October 19, 2024

About

https://arxiv.org/pdf/1612.00593.pdf

As the price of Lidar hardware devices declines, 3D point cloud processing is expected to become increasingly important. Unlike image recognition, 3D sensors are useful in that they have absolute distance data. They are also expected to play a major role in the creation of data sets used for image recognition.

Model

These expectations have led to the development of deep learning models to process 3D point clouds. One of the models that have developed as interesting and with great performance is PointNet. PointNet is a deep learning model for the classification and segmentation of 3D point cloud data. It is interesting because its mechanism is very unique.

Here shows the model architecture of PointNet.

Model Architecture of PointNet

What is interesting about this network is that

  • The number of 3d points is not fixed.

Since the number of 3d points is unknown before measuring points, the number of inputs should be flexible.

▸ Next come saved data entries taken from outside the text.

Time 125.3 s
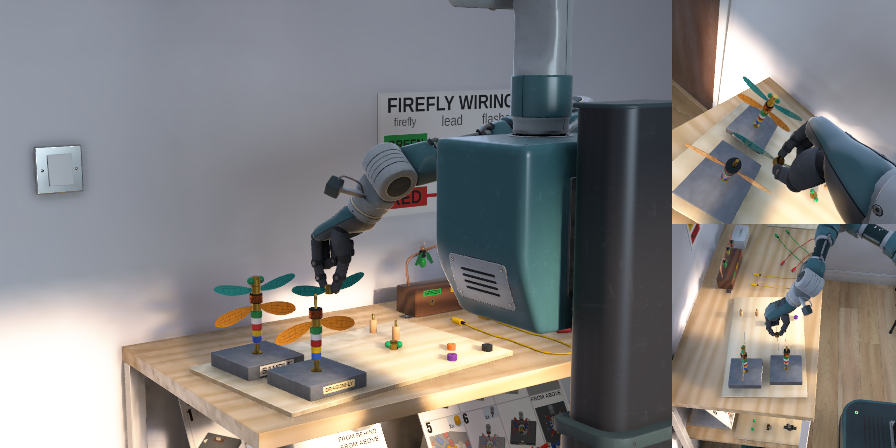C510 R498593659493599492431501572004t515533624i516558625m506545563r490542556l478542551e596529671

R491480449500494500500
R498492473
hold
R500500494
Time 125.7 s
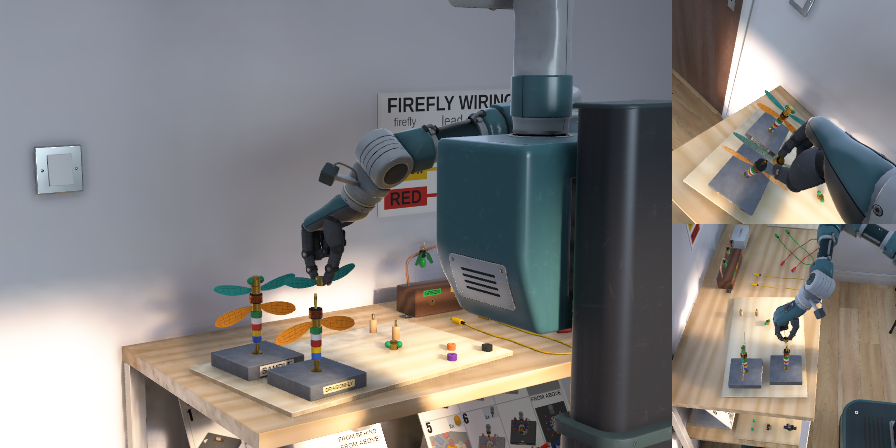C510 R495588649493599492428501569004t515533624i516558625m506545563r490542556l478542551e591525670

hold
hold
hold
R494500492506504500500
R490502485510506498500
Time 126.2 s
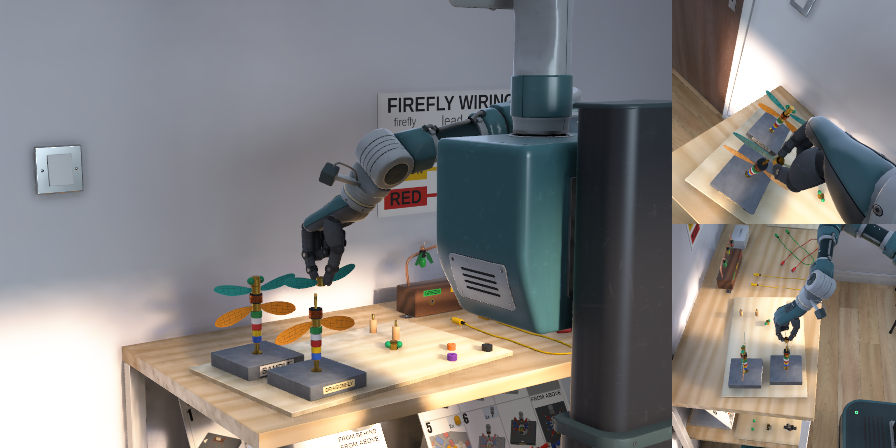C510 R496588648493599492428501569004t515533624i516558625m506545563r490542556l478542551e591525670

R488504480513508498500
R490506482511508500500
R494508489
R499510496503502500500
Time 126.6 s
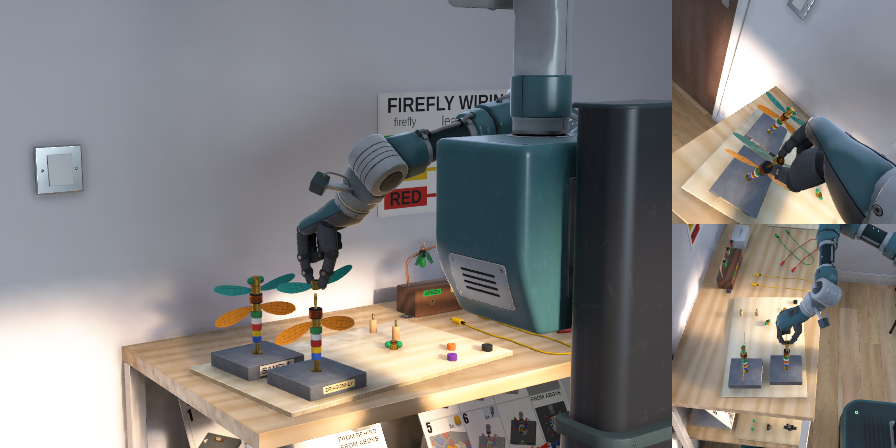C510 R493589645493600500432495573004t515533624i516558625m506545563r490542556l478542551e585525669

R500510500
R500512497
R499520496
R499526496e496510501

  • Transform architecture

For getting good classification results of 3d objects, it looks better to see from a specific perspective. So, the model is going to transform 3d-points with 3 x 3 transformation matrix. (of course, this transformation is updated while deep learning training process.)

  • Pooling global features from 3d-points-features

Global features are extracted using max-pooling on these 3d-points for summarizing information. Even if the number of input 3d points is not fixed, the number of extracted features is fixed

Assumed Disadvantages

  • The Global feature is concatenated to all features on the segmentation network.

Since only one global feature is concatenated with all features, Considered wasteful in its handling of information.

  • Extracting a global feature from all 3d-points causes losing local features.

This definitely happens. PointNet++ is going to solve this issue.